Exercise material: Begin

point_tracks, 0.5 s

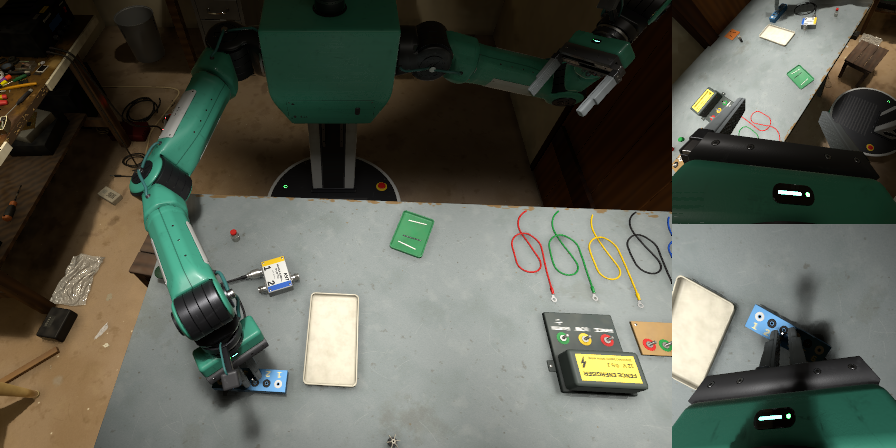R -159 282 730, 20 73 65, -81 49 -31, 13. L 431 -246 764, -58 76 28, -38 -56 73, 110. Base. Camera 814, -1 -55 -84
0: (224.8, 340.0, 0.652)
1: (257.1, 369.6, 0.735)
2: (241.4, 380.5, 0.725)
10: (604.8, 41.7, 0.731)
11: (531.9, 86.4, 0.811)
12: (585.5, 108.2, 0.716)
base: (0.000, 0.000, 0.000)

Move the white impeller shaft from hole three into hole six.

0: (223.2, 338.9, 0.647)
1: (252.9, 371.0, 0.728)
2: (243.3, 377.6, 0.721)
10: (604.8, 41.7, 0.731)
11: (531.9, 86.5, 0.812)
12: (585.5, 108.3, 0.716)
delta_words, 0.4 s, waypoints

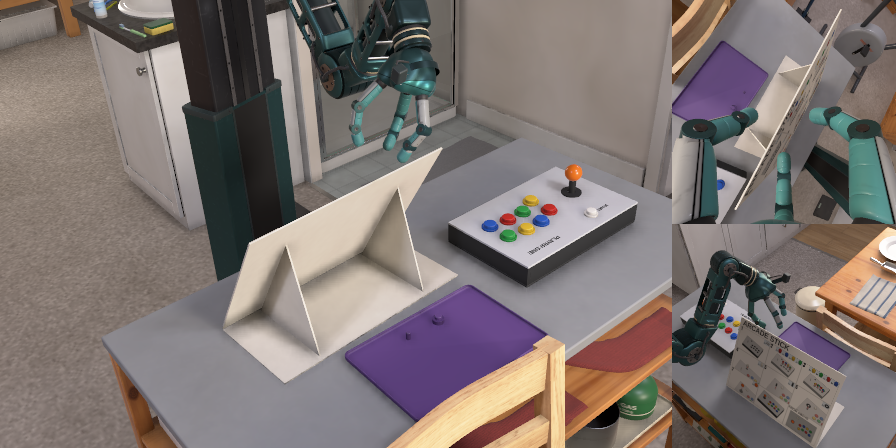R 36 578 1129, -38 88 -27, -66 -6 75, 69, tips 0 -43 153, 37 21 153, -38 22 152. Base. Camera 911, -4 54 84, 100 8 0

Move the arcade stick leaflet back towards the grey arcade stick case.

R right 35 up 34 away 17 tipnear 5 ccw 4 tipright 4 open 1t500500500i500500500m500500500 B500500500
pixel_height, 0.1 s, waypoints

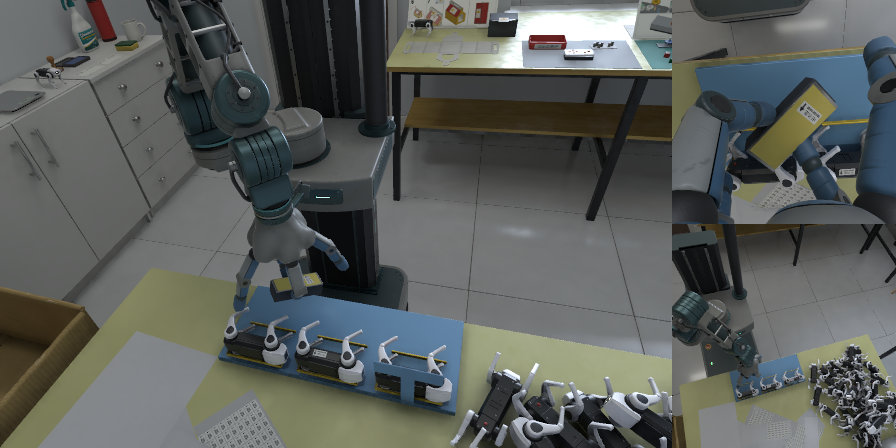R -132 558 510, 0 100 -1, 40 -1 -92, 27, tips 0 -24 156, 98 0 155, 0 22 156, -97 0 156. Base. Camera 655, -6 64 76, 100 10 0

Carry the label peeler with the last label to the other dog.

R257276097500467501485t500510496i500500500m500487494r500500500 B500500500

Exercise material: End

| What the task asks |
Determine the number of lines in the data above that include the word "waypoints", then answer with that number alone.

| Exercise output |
2